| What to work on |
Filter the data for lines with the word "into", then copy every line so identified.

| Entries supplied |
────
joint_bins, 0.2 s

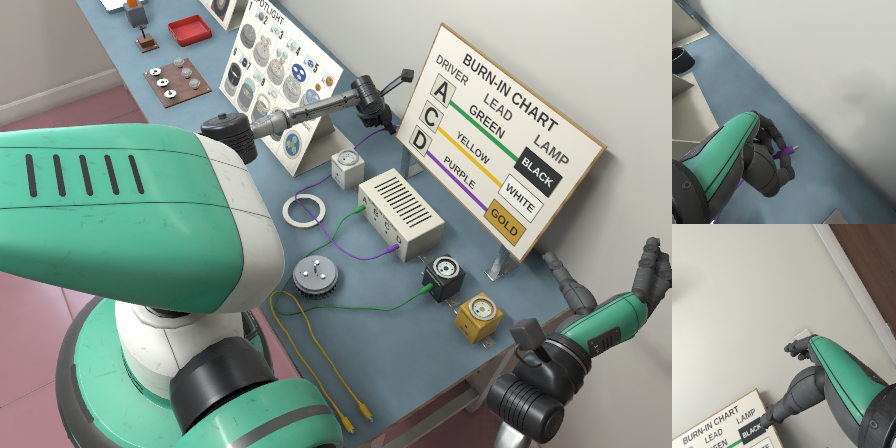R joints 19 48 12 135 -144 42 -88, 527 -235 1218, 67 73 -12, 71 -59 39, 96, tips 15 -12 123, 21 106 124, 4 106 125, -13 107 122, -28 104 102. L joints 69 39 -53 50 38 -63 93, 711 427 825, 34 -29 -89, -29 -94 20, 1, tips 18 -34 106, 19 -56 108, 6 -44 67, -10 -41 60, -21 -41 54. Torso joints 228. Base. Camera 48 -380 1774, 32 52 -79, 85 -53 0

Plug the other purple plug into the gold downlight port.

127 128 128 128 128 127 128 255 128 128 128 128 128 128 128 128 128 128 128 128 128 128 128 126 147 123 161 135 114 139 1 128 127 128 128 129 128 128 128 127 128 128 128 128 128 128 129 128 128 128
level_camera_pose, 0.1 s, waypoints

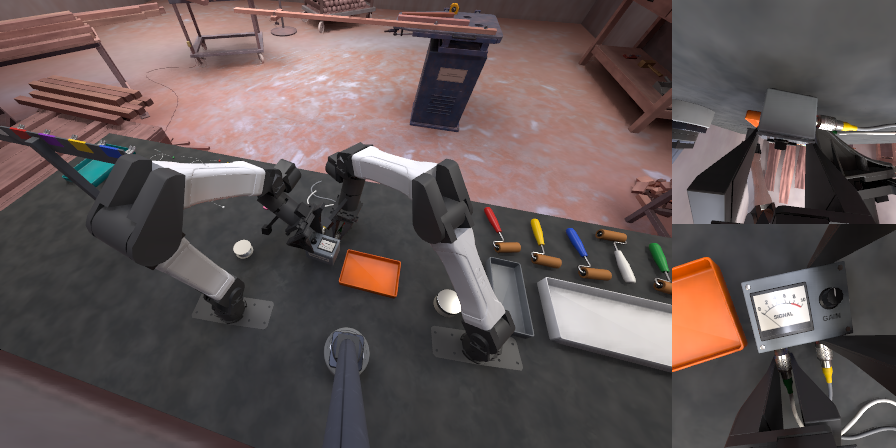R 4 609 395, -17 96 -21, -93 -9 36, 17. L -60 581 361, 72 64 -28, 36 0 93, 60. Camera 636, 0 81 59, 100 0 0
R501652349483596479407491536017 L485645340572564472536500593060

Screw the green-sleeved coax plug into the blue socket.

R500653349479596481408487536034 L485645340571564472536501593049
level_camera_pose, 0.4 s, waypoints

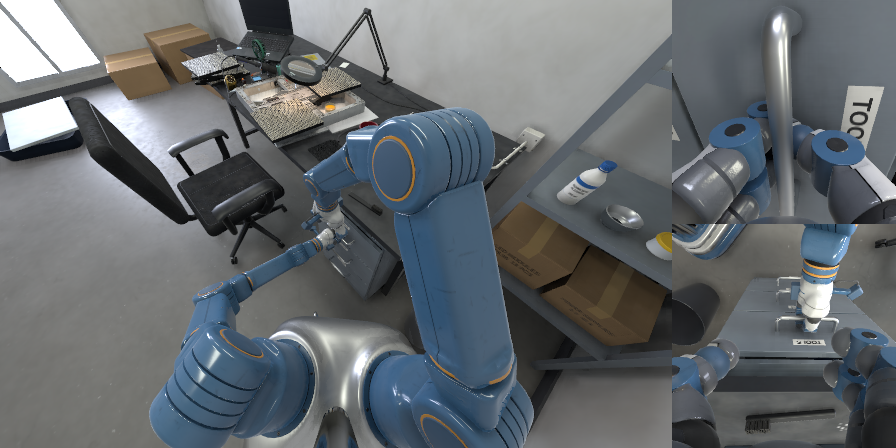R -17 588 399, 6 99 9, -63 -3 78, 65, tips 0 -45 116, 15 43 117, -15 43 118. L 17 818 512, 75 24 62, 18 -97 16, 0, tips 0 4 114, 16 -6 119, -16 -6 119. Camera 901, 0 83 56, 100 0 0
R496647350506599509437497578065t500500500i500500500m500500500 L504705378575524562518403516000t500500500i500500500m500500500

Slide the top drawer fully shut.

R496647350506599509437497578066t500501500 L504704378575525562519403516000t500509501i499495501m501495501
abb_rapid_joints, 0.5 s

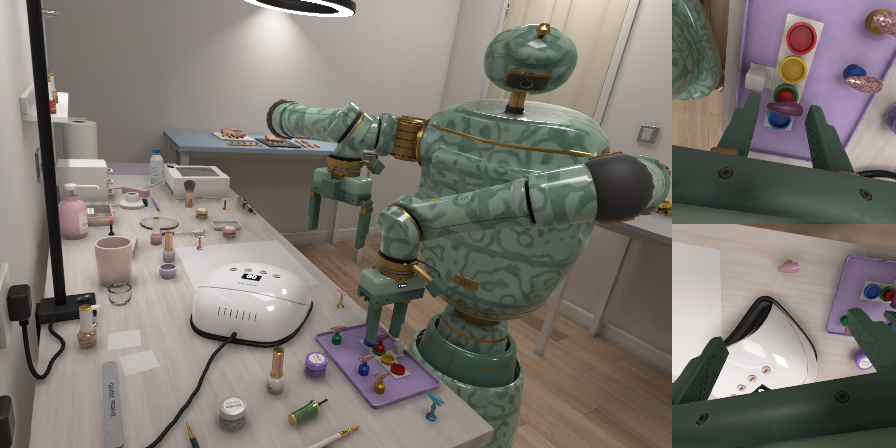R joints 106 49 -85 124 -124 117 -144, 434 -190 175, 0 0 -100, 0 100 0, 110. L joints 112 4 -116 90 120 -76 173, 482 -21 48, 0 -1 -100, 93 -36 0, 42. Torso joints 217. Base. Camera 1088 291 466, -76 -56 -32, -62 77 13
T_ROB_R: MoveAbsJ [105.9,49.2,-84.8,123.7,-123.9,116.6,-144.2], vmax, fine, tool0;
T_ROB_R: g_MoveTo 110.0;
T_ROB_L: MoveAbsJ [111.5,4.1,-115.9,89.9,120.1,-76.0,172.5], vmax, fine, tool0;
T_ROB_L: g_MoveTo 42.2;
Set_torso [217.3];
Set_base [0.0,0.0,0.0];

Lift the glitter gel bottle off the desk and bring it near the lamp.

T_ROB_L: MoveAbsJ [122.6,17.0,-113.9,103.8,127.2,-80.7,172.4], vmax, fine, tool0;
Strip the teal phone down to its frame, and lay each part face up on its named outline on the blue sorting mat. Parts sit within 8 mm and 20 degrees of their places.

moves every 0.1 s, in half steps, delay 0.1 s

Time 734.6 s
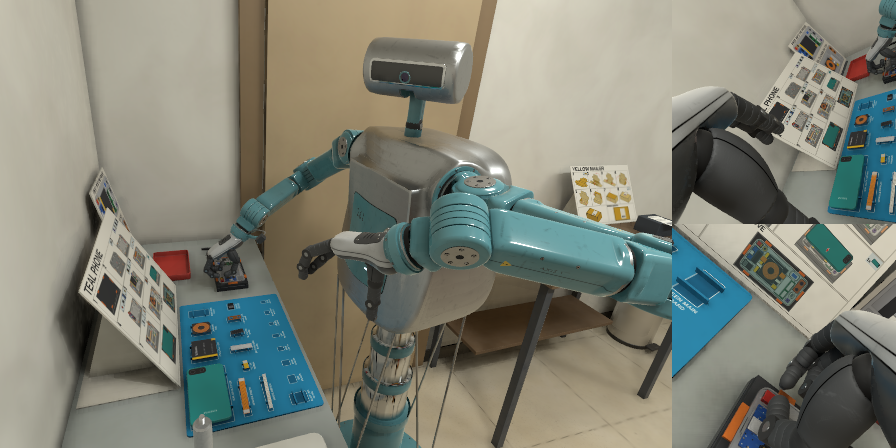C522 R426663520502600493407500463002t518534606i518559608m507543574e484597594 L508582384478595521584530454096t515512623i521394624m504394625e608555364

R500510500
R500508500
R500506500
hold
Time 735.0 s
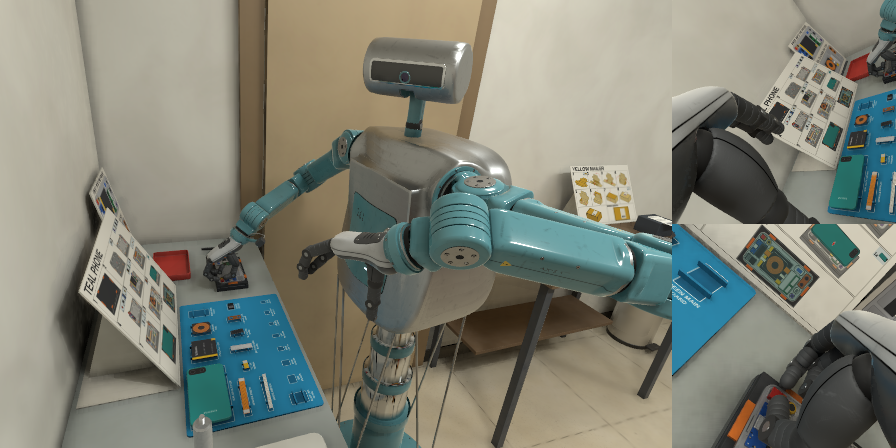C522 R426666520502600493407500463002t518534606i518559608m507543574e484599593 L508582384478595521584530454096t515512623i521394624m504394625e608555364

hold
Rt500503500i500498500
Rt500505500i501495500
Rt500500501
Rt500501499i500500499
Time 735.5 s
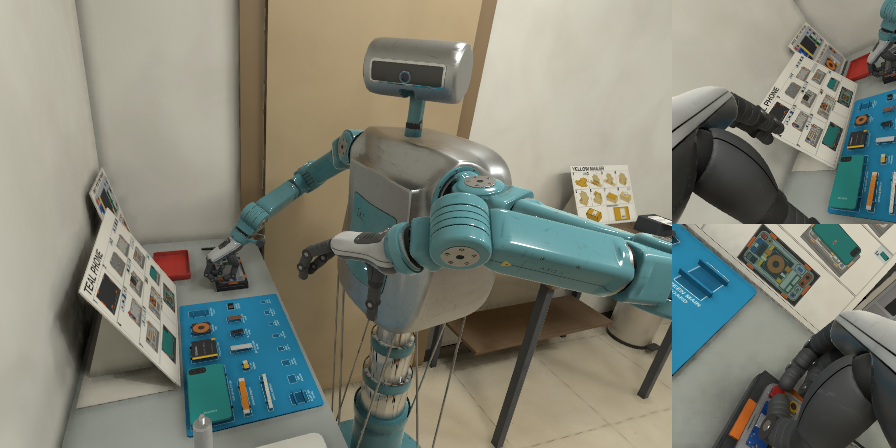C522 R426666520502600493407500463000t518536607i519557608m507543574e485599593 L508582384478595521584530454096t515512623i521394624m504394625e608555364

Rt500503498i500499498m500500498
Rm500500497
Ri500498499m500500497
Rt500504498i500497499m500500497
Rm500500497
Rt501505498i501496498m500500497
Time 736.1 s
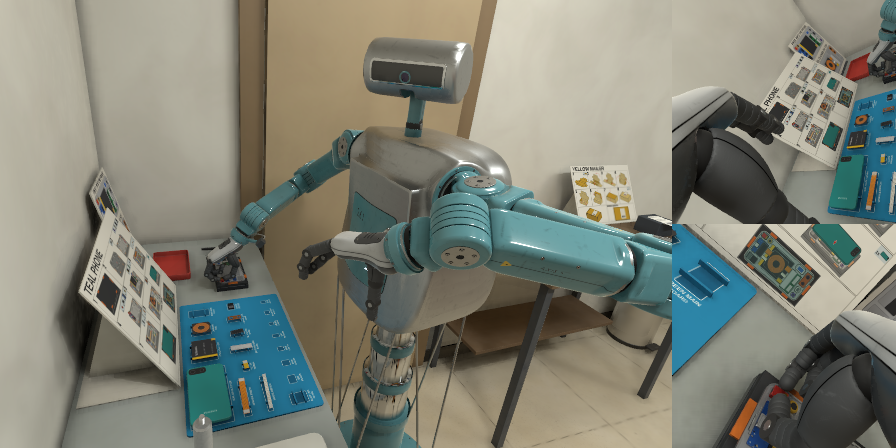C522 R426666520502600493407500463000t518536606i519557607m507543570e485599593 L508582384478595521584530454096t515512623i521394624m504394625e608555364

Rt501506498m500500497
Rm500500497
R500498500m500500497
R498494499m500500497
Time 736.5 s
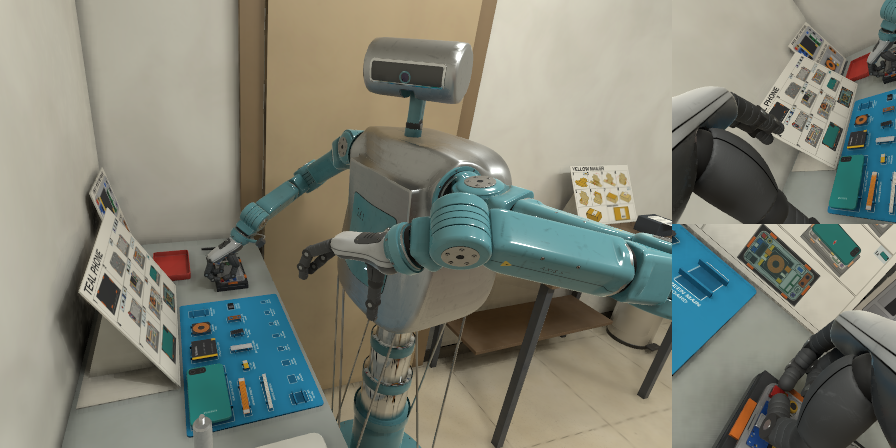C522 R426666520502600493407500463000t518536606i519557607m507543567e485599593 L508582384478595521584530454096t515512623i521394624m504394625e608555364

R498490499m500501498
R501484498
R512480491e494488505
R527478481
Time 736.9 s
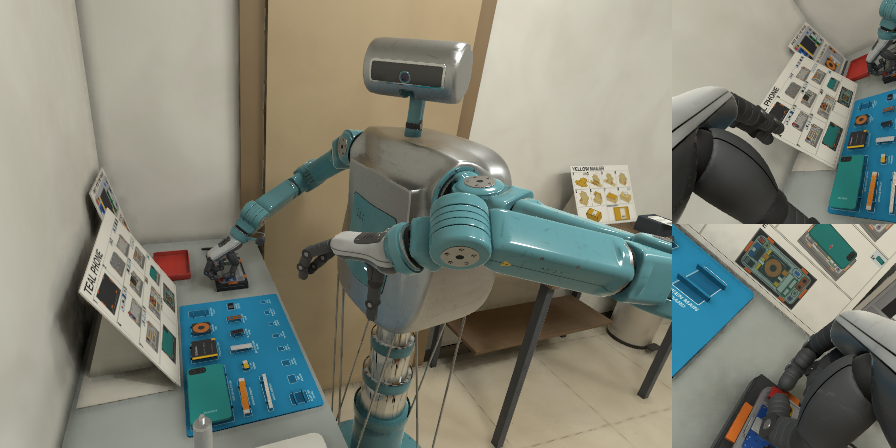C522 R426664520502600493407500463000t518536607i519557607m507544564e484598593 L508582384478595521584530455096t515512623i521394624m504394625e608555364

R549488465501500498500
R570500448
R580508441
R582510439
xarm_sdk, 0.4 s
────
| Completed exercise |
Plug the other purple plug into the gold downlight port.
Screw the green-sleeved coax plug into the blue socket.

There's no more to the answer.